Microsoft + NVIDIA: Megatron-Turing NLG 530B
Microsoft and NVIDIA have collaborated to train one of the largest, monolithic transformer-based language models, Megatron-Turing NLG (MT-NLG), with 530 billion parameters. The companies claim to have established state-of-the-art results, alongside SOTA accuracies in natural language processing (NLP), by adapting to downstream tasks via few-shot, zero-shot, and fine-tuning techniques. In addition, it has 3x the number of parameters compared to the existing largest models.
Baidu: ERNIE 3.0 Titan
Built by Baidu and Peng Cheng Laboratory, a Shenzhen-based scientific research institution, ERNIE 3.0 Titan is a pre-training language model with 260 billion parameters.
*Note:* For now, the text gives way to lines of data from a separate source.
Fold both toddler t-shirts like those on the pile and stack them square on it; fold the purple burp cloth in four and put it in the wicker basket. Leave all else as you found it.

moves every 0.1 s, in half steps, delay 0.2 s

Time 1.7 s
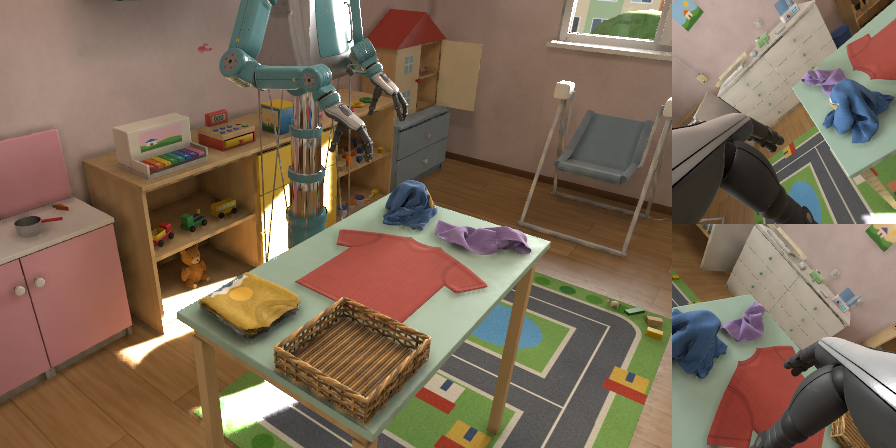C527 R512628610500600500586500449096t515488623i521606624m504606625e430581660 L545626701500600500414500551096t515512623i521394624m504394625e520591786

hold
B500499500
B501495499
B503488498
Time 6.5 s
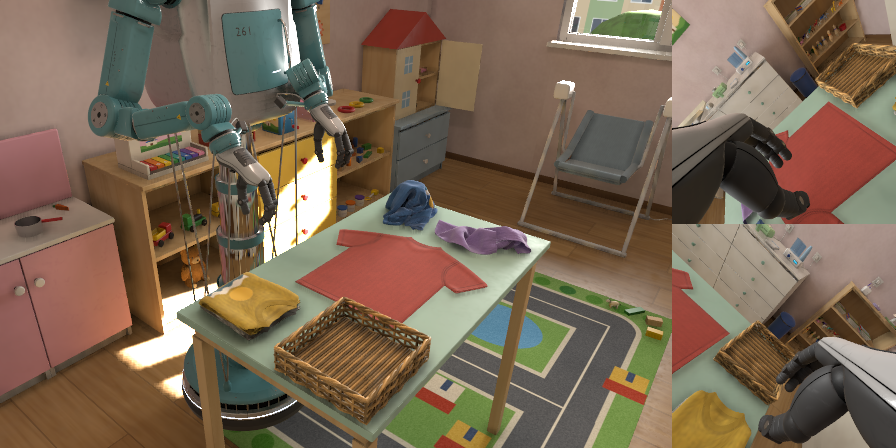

The model was trained on tons of unstructured data and a huge knowledge graph, allowing it to excel at natural language understanding and generation. Baidu claims the model to be the world’s first knowledge enhanced multi-hundred billion parameter model and largest Chinese singleton model. Their results proved the model could obtain state-of-the-art results in more than 60 natural language processing tasks and generalise across various downstream tasks (given a limited amount of labelled data).
LG: Exaone
Introduced by LG, Exaone can tune 300 billion different parameters or variables. Exaone, standing for “expert AI for everyone” can process the data through efficiency and advanced language skills made available to the system. LG AI Research has also trained the language model to curate, ingest and interpret massive datasets. In addition, it has a more advanced natural language processing to reach a “human-like” language performance. A unique point about Exaone is that it has been trained to perform both in Korean and English. Due to this, it has the potential for wider adoption globally.